Chris Eubank Junior is ‘masquerading’ as a champ and boxing’s greatest historian Barry Hugman is right not to acknowledge him, says Colin Hart
SunSport columnist looks into Hugman's History of World Championship Boxing and slams Eubank Jnr
SIR WINSTON CHURCHILL took 19 years from 1937 to 1956 to complete his four-volume masterpiece A History of the English-Speaking Peoples.
He had a good reason for taking so long because he was rudely interrupted by World War II.
But compared to Barry Hugman, the eminent boxing historian, our greatest Prime Minister wrote at breakneck speed.
Barry has just published four volumes of the definitive History of World Championship Boxing and it has taken him no less than 30 YEARS.
His monumental project begins in 1870, when boxers first wore gloves and ends in October 2016.
He was determined to produce a work that would be acclaimed worldwide.
Barry reckons that before he reached the final full-stop, he had spent nearly £500,000.
To get all the relevant information he needed, he visited every one of America’s 50 State libraries.
And Barry went so often to the biggest of them all — the Library of Congress in Washington DC — he ended up being on first-name terms with the staff. He spent days poring over newspaper cuttings and microfilm that spanned centuries and thousands of fights. The result is the most comprehensive study of every world championship battle held over 146 years.
So it isn’t surprising that the four volumes — each costing £24.99 — runs to two million words and a total of 1900 pages.
Barry, 74, is a lifelong boxing addict.
A more-than-useful amateur, he boxed for London’s Finchley ABC, the club that discovered Anthony Joshua.
Barry told me: “Though I regarded it as a labour of love, my infatuation has cost me a fortune.

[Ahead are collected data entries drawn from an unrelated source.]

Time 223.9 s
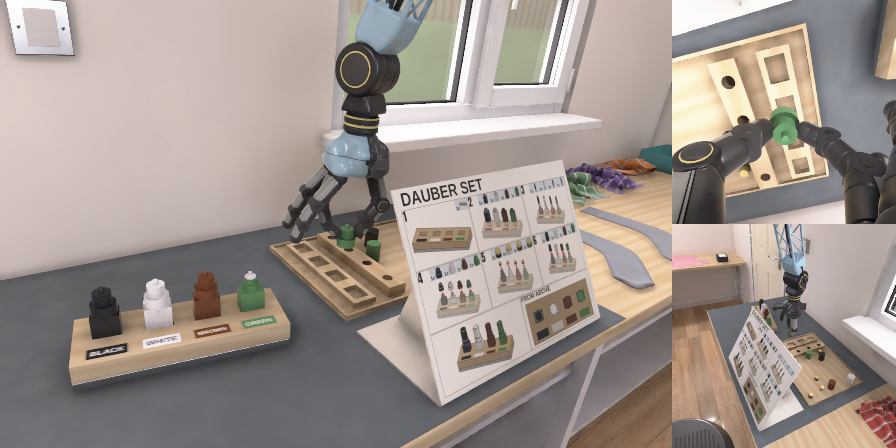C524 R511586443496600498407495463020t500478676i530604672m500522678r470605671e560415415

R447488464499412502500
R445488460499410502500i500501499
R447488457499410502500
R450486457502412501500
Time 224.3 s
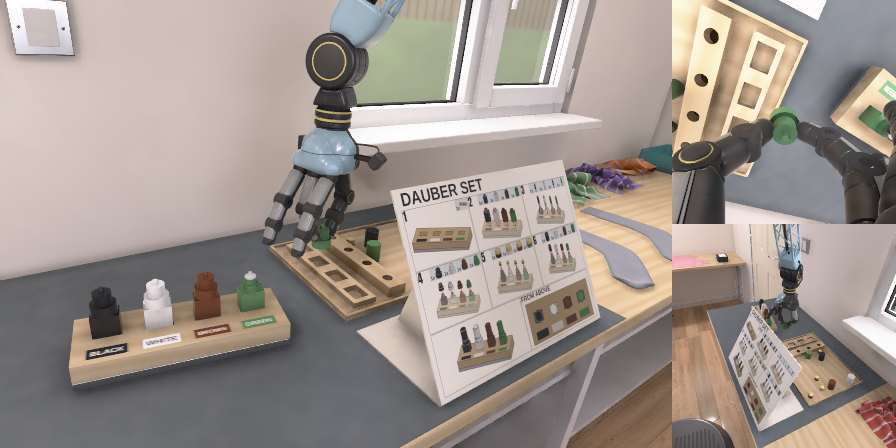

“But I enjoyed every minute and to think boxing people will be using my work as a reference long after I’ve gone gives me enormous satisfaction.”
There’s one name that would not have been included in the section on super-middleweights and that is Chris Eubank Jnr.
Young Eubank has been masquerading as a world champion since having the meaningless IBO belt strapped round his waist earlier this month.
Barry refuses to recognise him as a genuine world champ — and neither should anyone else.
Barry Hugman’s four-volume History of World Championship Boxing is available on Amazon.